Mechanisms of coronary microcirculatory dysfunction in patients with aortic stenosis and angiographically normal coronary arteries

Background-Development of left ventricular hypertrophy in aortic stenosis (AS) is accompanied by coronary microcirculatory dysfunction, demonstrated by an impaired coronary vasodilator reserve (CVR). However, evidence for regional abnormalities in myocardial blood flow (MBF) and the potential mechanisms is limited. The aims of this study were to quantitatively demonstrate differences in subendocardial and subepicardial microcirculation and to investigate the relative contribution of myocyte hypertrophy, hemodynarnic load, severity of AS, and coronary perfusion to impairment in microcirculatory function.
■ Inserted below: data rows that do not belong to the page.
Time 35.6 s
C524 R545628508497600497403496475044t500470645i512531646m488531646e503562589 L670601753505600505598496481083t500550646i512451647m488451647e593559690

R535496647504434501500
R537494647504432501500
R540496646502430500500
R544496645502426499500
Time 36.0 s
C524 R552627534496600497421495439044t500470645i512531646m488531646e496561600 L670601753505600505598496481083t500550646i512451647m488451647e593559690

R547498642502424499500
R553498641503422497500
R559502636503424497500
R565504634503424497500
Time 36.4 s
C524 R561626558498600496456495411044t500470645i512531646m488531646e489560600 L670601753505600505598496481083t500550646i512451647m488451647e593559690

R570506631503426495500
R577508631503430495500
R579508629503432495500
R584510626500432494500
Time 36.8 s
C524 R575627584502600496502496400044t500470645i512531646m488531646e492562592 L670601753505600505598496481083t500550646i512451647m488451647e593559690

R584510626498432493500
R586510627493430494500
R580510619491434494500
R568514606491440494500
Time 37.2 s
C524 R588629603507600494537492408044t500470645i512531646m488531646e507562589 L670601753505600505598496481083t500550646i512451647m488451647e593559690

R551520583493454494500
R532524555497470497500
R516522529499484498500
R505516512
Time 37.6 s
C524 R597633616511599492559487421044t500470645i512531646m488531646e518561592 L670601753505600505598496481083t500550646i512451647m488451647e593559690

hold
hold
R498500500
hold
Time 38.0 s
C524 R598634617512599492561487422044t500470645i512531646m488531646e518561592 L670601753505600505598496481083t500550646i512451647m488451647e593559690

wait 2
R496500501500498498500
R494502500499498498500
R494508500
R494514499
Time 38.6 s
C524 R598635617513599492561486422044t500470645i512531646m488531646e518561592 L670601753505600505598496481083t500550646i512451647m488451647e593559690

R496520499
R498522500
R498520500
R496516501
Methods and Results-Twenty patients with isolated moderate to severe AS were studied using echocardiography to assess severity of AS, cardiovascular magnetic resonance to measure left ventricular mass (LVM), and PET to quantify resting and hyperemic (dipyridamole 0.56 mg/kg) MBF and CVR in both the subendocardium and subepicardium. In the patients with most severe AS (n=15), the subendocardial to subepicardial MBF ratio decreased from 1.14+/-0.17 at Test to 0.92+/-0.17 during hyperemia (P<0.005), and subendocardial CVR (1.43+/-0.33) was lower than subepicardial CVR (1.78+/-0.35, P=0.01). Resting total LV blood flow was linearly related to LVM, whereas CVR was not. Increase of total LV blood flow during hyperemia (mean value, 89.6+/-59.6%; range, 17% to 233%) was linearly related to aortic valve area. The decrease in CVR was related to severity of AS, increase in hemodynamic load, and reduction in diastolic perfusion time, particularly in the subendocardium. Conclusions-CVR was more severely impaired in the subendocardium in patients with LVH attributable to severe AS. Severity of impairment was related to aortic valve area, hemodynamic load imposed, and diastolic perfusion rather than to LVM.